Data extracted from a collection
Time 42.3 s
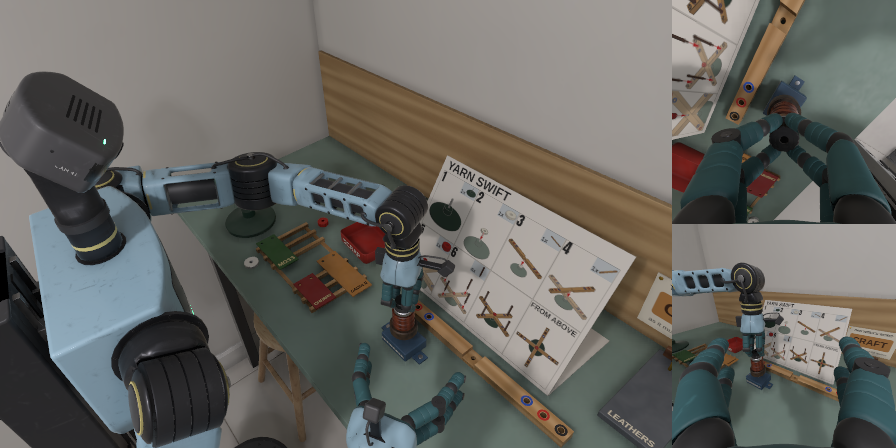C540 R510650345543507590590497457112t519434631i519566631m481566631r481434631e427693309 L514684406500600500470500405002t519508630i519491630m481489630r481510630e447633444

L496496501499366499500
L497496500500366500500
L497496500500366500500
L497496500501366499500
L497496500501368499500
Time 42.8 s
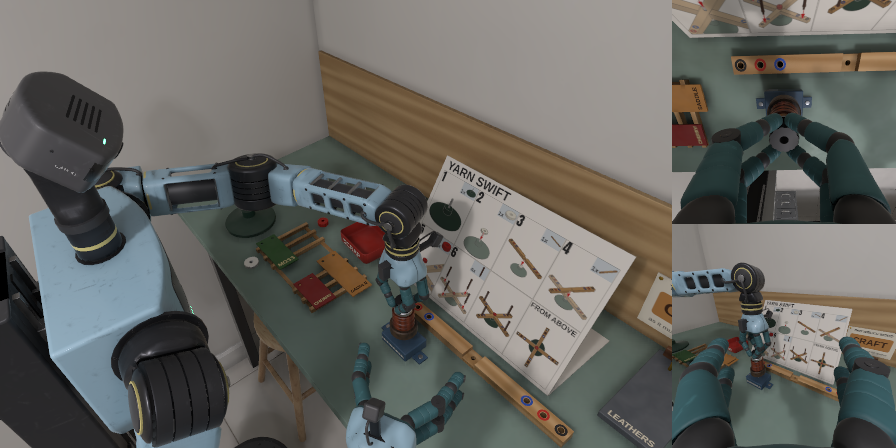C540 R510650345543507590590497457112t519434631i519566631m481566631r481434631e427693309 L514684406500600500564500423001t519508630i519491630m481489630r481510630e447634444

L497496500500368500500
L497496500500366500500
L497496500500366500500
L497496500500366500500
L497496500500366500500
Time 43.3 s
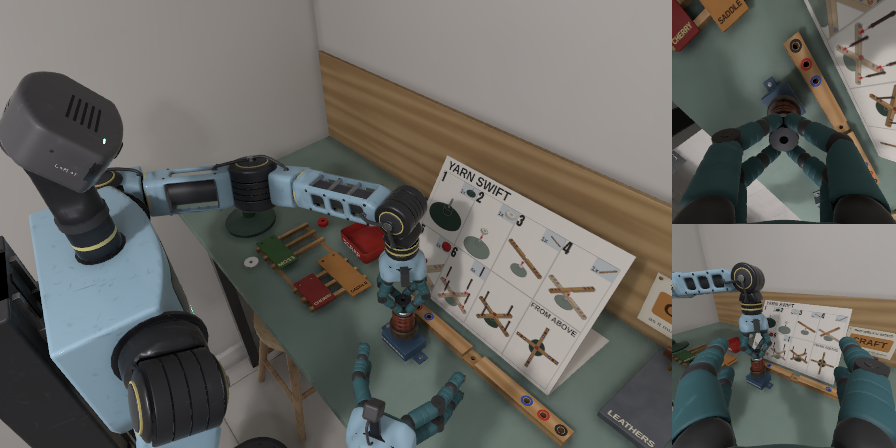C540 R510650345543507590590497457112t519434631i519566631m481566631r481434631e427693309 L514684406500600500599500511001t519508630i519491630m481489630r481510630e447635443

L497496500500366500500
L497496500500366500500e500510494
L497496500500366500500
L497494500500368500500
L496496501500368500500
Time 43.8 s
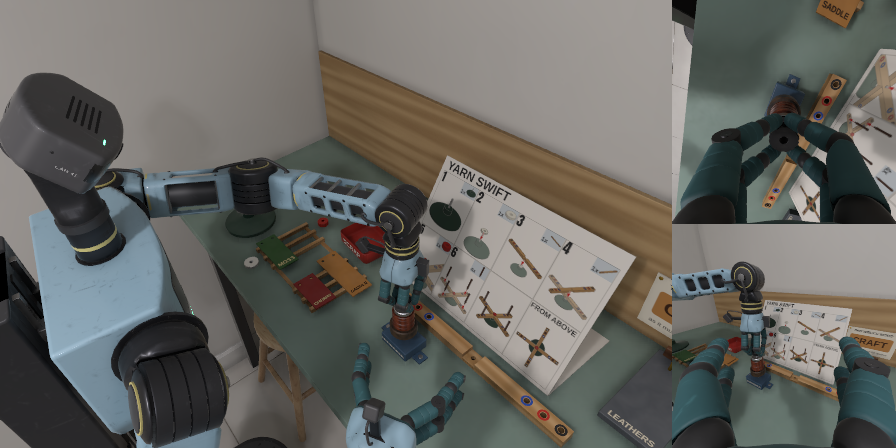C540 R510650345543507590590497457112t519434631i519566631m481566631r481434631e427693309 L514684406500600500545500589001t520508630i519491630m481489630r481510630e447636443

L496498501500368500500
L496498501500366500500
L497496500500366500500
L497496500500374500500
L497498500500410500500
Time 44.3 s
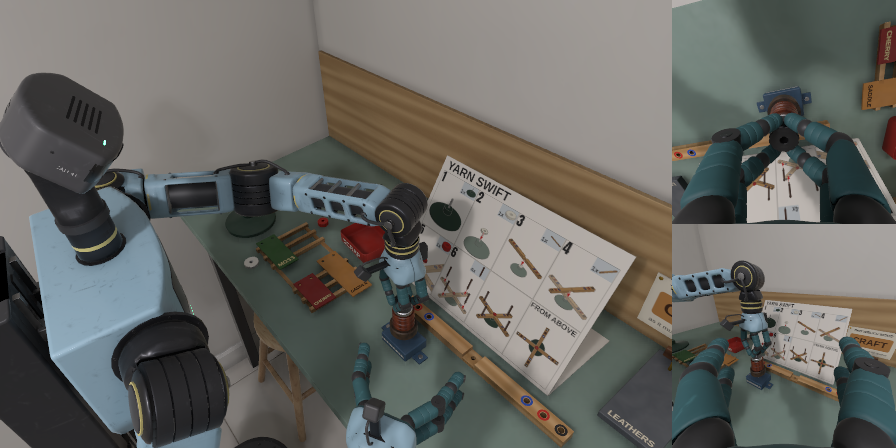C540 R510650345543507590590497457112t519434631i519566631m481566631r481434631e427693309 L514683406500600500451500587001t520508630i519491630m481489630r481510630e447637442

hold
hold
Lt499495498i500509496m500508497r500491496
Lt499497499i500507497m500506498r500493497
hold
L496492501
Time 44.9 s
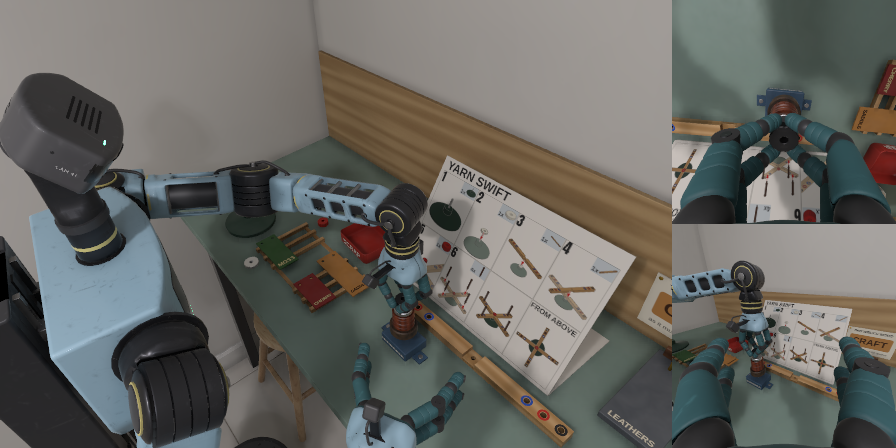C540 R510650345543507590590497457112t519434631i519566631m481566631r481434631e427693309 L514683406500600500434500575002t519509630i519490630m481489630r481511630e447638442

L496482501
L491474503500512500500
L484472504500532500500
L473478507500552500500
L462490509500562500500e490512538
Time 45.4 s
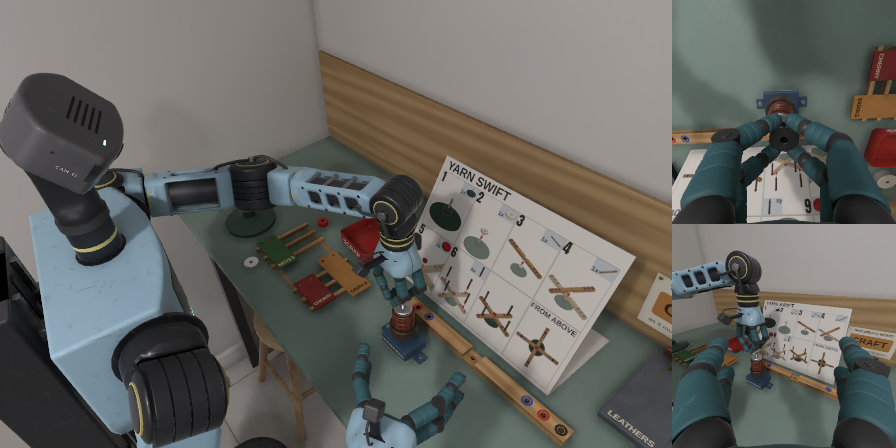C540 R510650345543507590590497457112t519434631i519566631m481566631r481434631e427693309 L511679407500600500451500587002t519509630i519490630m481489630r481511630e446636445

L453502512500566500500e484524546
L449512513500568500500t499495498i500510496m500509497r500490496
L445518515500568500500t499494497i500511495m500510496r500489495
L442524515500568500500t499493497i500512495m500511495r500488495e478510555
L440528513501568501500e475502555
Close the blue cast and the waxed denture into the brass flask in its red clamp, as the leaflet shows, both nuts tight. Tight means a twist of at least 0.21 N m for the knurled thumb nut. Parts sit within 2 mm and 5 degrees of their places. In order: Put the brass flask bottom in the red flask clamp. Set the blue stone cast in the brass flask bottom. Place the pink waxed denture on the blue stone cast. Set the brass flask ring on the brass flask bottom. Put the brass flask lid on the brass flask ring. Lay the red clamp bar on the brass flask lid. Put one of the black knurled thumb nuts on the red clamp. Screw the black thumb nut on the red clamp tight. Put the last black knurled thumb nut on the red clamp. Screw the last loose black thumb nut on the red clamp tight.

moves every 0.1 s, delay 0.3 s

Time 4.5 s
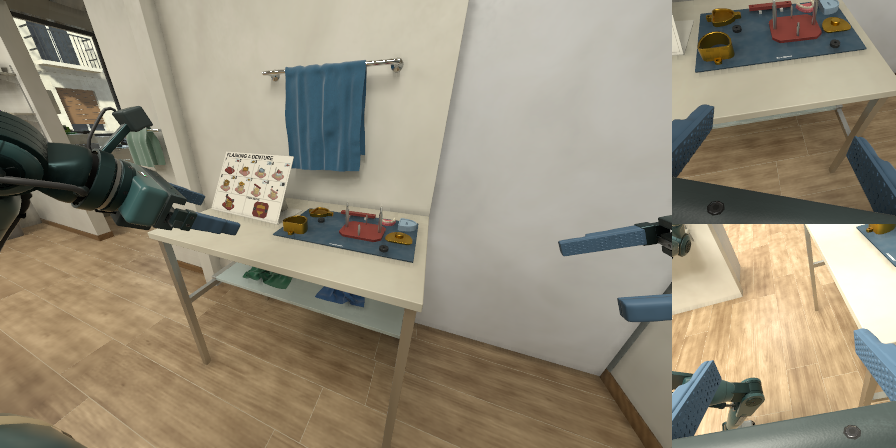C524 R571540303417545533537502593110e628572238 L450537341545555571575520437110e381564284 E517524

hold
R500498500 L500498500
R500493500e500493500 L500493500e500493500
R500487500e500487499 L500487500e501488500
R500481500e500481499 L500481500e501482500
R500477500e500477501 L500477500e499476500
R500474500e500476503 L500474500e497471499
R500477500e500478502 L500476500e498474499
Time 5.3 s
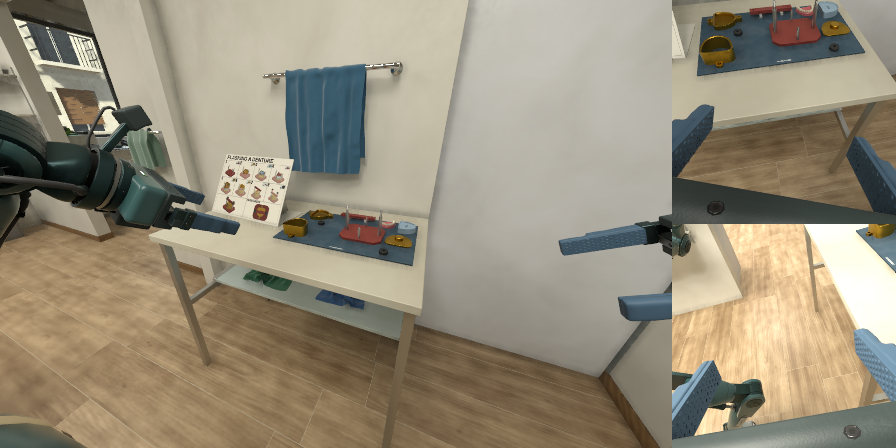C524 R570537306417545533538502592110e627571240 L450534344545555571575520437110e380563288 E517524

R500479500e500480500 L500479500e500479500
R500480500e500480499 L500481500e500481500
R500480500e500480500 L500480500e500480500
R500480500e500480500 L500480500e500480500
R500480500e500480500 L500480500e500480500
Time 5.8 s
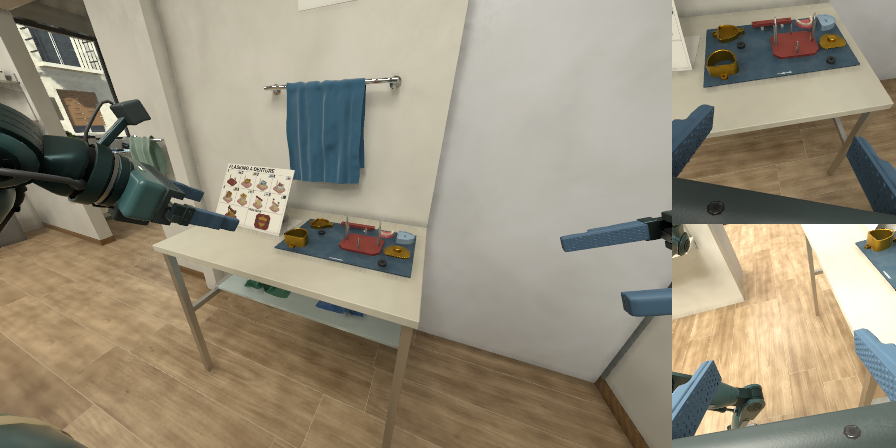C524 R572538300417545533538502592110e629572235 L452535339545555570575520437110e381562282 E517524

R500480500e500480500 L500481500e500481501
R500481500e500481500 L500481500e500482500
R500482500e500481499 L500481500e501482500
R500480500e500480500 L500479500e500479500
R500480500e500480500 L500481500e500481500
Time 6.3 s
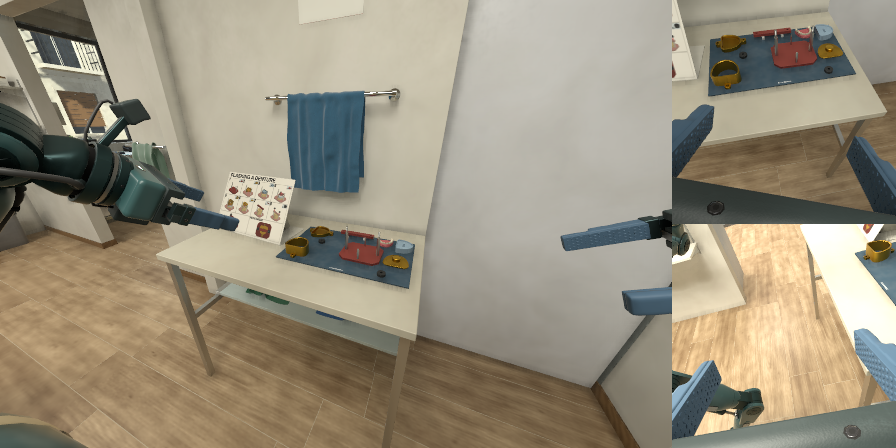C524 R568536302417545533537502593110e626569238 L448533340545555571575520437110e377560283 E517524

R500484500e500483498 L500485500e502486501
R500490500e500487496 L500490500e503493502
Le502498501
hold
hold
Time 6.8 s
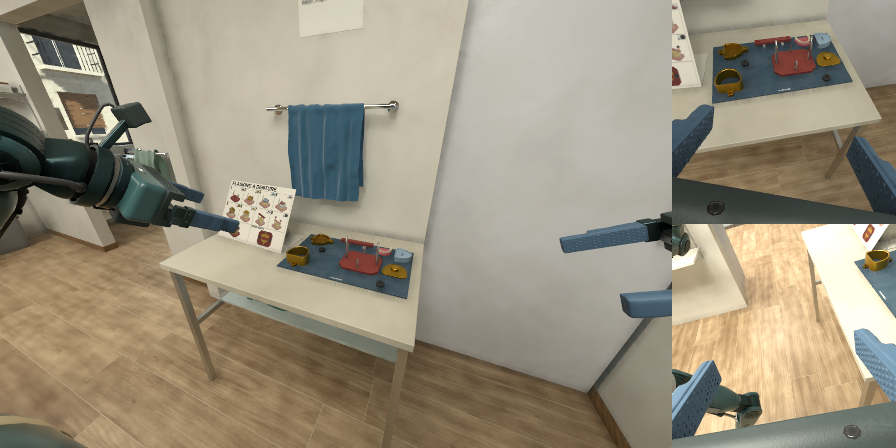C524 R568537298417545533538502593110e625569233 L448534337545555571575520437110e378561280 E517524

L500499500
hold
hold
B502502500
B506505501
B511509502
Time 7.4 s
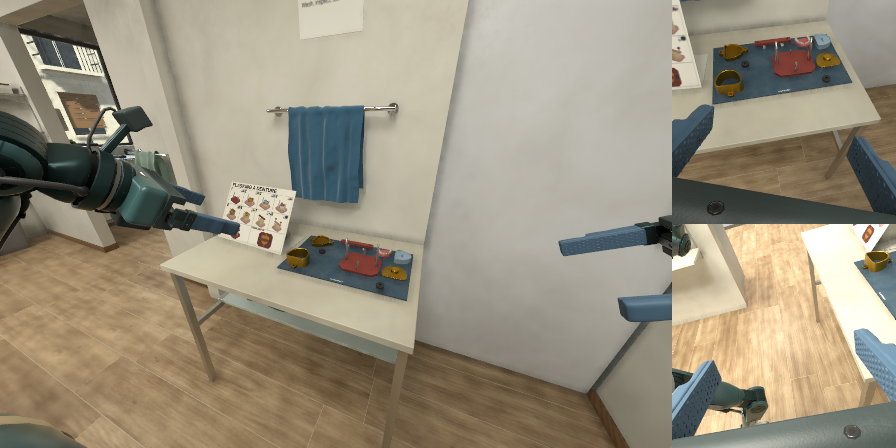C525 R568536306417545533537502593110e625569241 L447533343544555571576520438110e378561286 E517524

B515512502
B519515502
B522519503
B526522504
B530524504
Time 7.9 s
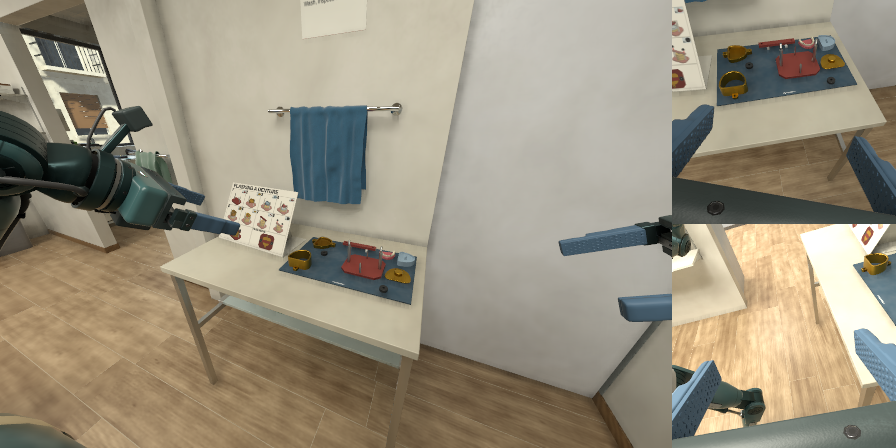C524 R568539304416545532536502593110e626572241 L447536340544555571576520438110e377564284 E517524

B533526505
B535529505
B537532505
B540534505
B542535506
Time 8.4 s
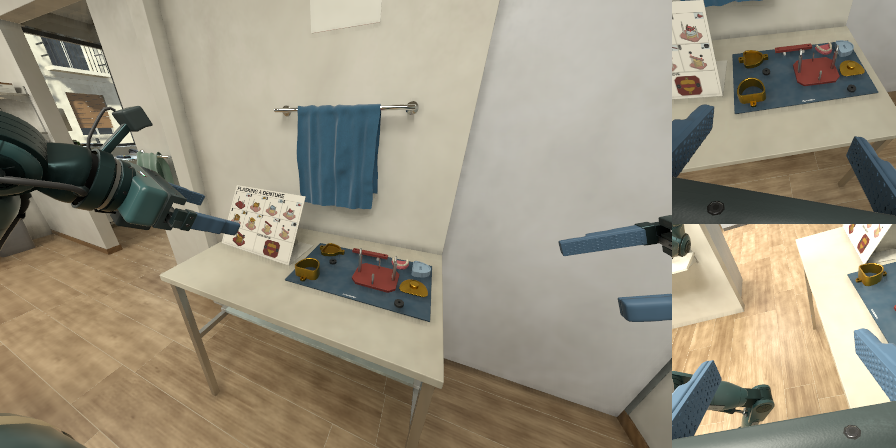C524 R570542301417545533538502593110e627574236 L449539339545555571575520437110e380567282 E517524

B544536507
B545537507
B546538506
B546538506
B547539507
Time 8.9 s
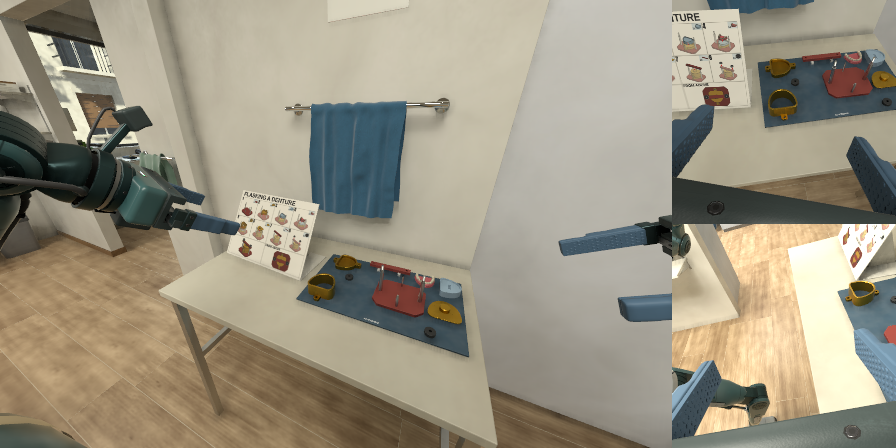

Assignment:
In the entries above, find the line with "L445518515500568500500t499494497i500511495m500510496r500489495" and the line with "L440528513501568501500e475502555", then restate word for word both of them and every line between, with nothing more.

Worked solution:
L445518515500568500500t499494497i500511495m500510496r500489495
L442524515500568500500t499493497i500512495m500511495r500488495e478510555
L440528513501568501500e475502555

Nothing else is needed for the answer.